Referring to FIGS. 1, 2 and 3, the preferred embodiment of the invention is an office paper recycling apparatus (1) for producing office machine quality paper within a unitary body from used office machine paper. Features of the present invention are its ability to provide recycling of used office machine quality paper in an apparatus (1) that produces office machine quality paper in a self-contained unitary body that is configured in a size approximating those of other commonly found office equipment, such as a copy machine.

The apparatus (1) comprises a paper-shredding portion (57) configured to cut a sheet of used paper into fragments and shred these fragments.

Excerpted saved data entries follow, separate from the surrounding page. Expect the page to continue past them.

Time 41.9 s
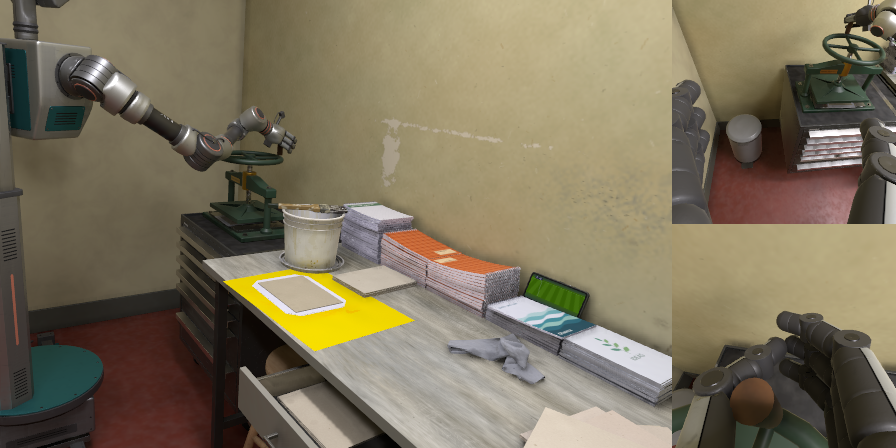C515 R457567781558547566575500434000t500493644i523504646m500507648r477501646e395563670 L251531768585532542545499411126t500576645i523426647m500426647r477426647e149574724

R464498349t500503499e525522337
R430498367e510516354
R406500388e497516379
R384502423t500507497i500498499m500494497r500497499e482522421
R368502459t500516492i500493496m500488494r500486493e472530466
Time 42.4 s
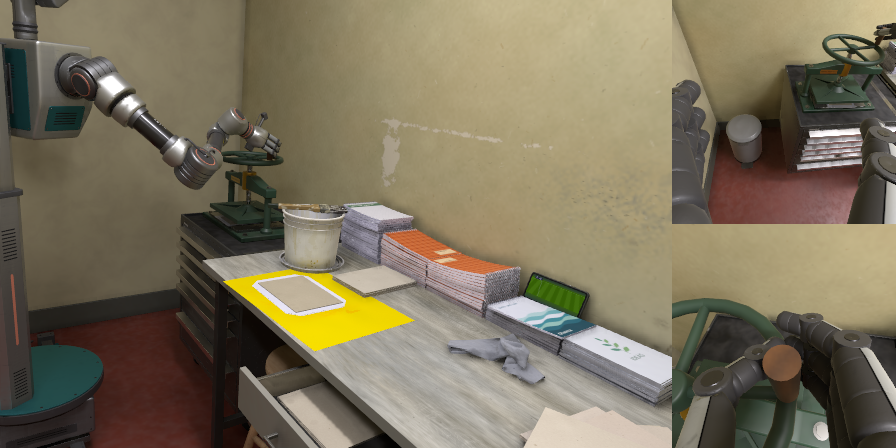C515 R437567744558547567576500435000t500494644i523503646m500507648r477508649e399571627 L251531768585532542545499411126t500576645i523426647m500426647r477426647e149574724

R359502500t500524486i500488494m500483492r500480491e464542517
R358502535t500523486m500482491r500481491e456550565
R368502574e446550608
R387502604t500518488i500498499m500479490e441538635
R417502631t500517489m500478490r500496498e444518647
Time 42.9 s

The apparatus (1) comprises a pulping portion (51) configured to transform shredded fragments from the paper-shredding portion into a paper slurry.

The apparatus (1) comprises a paper-forming portion (52) comprising a flow box (21) configured to adjustably flow and consolidate the paper slurry into a thin mat forming a paper web on a moving belt.

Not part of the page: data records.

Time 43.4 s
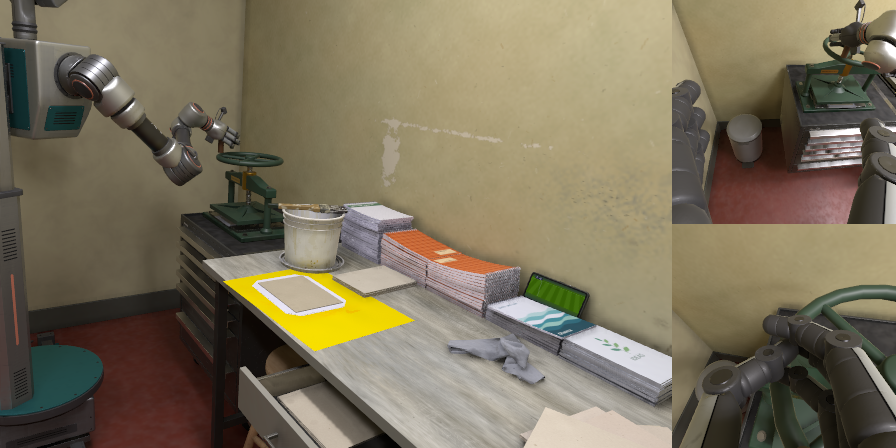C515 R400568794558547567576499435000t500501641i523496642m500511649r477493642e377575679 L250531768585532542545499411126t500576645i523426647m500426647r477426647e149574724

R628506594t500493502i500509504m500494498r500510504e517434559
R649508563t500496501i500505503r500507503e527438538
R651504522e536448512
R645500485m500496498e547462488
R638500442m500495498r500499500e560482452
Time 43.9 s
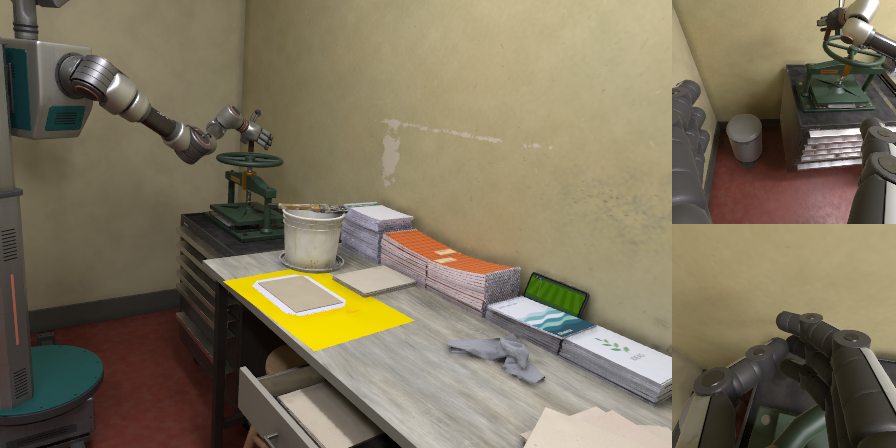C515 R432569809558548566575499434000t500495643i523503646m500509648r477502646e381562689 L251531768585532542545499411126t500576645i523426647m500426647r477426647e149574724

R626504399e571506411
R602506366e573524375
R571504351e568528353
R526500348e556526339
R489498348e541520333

The apparatus comprises a paper-press portion (53) wherein water is removed from the paper web.

The apparatus (1) comprises a paper-drying portion (54) configured to dry the paper web.

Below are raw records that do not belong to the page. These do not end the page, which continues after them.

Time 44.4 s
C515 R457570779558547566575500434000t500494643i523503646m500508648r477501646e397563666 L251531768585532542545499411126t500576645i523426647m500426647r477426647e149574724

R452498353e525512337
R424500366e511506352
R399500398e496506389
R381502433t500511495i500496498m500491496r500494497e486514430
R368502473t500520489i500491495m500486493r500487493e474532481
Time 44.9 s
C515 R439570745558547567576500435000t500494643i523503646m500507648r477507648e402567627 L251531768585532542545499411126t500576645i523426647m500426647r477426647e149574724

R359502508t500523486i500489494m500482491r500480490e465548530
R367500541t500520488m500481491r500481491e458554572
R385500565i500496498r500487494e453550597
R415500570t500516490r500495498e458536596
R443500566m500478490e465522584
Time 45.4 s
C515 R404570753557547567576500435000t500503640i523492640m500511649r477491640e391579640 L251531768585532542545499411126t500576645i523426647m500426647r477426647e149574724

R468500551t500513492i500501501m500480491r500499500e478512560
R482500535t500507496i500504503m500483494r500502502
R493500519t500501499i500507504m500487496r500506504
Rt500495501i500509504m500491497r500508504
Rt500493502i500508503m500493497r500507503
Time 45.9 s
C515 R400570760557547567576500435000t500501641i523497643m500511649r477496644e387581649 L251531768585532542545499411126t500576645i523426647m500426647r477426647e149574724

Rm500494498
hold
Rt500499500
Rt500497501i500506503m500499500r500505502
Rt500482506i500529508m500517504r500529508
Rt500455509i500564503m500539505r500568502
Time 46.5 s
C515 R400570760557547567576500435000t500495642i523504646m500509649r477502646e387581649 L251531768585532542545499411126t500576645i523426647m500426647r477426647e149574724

Optionally, the apparatus (1) comprises a paper-sizing portion (55) configured to smooth the surface of the paper web after it leaves the paper-drying portion (54).

The apparatus (1) comprises a paper-finishing portion (56) that comprises an ultrasonic control device (62), illustrated in FIG. 3. The ultrasonic control device (62) comprises an ultrasonic wave transmitter (63) and a plurality of ultrasonic wave receivers (64), wherein the ultrasonic control device (62) is configured to output pattern measurements related to stiffness properties and fibers orientation along a plurality of directions on the paper web. The paper-finishing portion (56) further comprises a computer readable medium (66) for storing instructions which when executed cause a computer to perform the following steps: calculating the Tensile Stiffness Index and the Tensile Stiffness Orientation of the paper web from the output of the ultrasonic control device; and, adjusting the flow of paper slurry from the flow box (21) and the speed of the moving belt to control the degree of anisotropy of paper web.

The paper-finishing portion (56) further comprises at least one slitting knife (47) and transversal rotary blade (48) configured to cut the paper web to single sheet dimensions.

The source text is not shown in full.